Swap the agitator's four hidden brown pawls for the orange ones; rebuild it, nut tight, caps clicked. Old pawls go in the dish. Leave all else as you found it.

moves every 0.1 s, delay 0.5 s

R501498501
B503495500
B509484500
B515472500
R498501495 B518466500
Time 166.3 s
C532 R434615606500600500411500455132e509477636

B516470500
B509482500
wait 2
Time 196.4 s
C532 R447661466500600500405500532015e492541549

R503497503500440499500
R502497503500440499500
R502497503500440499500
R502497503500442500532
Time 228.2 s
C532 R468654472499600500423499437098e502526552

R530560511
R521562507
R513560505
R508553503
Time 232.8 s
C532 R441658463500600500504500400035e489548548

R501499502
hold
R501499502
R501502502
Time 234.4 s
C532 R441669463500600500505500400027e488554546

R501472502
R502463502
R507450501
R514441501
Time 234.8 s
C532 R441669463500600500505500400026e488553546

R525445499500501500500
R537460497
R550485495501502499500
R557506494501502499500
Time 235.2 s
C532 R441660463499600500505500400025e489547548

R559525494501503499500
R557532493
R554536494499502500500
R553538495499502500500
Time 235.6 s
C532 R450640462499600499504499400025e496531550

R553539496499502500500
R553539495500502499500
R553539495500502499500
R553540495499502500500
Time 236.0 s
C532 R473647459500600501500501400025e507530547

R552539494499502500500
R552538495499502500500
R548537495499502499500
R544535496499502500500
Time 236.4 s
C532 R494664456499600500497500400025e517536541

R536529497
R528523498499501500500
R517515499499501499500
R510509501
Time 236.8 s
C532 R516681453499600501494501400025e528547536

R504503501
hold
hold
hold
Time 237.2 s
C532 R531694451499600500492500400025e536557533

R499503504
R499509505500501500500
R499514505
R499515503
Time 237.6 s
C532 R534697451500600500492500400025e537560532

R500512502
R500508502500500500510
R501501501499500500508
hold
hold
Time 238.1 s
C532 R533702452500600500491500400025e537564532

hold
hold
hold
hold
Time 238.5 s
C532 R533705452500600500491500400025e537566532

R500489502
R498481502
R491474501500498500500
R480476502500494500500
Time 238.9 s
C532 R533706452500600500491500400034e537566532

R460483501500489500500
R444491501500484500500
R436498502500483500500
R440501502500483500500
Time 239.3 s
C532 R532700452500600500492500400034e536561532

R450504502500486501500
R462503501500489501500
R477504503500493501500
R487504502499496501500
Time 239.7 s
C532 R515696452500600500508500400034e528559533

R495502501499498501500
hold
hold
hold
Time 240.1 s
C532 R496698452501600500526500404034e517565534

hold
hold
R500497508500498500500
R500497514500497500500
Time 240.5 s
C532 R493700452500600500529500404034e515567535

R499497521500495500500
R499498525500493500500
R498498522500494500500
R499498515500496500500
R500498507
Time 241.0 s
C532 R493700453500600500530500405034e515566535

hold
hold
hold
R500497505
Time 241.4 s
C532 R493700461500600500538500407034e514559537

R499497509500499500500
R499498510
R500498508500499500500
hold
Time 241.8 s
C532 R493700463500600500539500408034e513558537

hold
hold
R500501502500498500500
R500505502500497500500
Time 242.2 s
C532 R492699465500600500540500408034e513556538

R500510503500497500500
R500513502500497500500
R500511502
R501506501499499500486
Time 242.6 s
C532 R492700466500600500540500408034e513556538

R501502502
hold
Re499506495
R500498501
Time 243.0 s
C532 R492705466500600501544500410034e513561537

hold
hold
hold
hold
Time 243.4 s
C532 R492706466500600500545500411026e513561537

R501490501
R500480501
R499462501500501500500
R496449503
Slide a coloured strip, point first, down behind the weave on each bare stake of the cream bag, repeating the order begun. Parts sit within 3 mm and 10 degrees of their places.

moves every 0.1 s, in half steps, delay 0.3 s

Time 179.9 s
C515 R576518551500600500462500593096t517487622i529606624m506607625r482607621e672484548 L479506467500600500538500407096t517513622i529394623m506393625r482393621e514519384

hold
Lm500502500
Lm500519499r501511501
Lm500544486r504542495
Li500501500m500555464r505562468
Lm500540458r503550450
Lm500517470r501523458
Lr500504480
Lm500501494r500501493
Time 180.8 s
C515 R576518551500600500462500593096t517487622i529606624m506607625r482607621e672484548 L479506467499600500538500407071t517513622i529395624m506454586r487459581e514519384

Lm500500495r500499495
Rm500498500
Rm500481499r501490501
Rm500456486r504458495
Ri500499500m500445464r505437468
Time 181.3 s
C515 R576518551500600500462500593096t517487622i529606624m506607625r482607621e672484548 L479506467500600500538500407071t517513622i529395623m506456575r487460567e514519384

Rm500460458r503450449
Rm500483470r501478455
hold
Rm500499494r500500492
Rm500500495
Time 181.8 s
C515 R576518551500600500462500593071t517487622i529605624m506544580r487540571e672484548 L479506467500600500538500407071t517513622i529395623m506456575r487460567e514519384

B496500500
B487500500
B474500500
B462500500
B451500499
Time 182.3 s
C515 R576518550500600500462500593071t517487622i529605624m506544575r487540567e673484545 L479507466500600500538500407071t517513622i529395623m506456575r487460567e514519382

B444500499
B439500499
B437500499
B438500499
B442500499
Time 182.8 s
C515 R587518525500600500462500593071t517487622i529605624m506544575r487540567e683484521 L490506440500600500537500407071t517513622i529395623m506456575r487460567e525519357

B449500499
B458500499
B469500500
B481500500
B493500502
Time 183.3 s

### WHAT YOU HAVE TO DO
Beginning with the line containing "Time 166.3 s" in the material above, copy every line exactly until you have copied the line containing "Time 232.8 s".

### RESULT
Time 166.3 s
C532 R434615606500600500411500455132e509477636

B516470500
B509482500
wait 2
Time 196.4 s
C532 R447661466500600500405500532015e492541549

R503497503500440499500
R502497503500440499500
R502497503500440499500
R502497503500442500532
Time 228.2 s
C532 R468654472499600500423499437098e502526552

R530560511
R521562507
R513560505
R508553503
Time 232.8 s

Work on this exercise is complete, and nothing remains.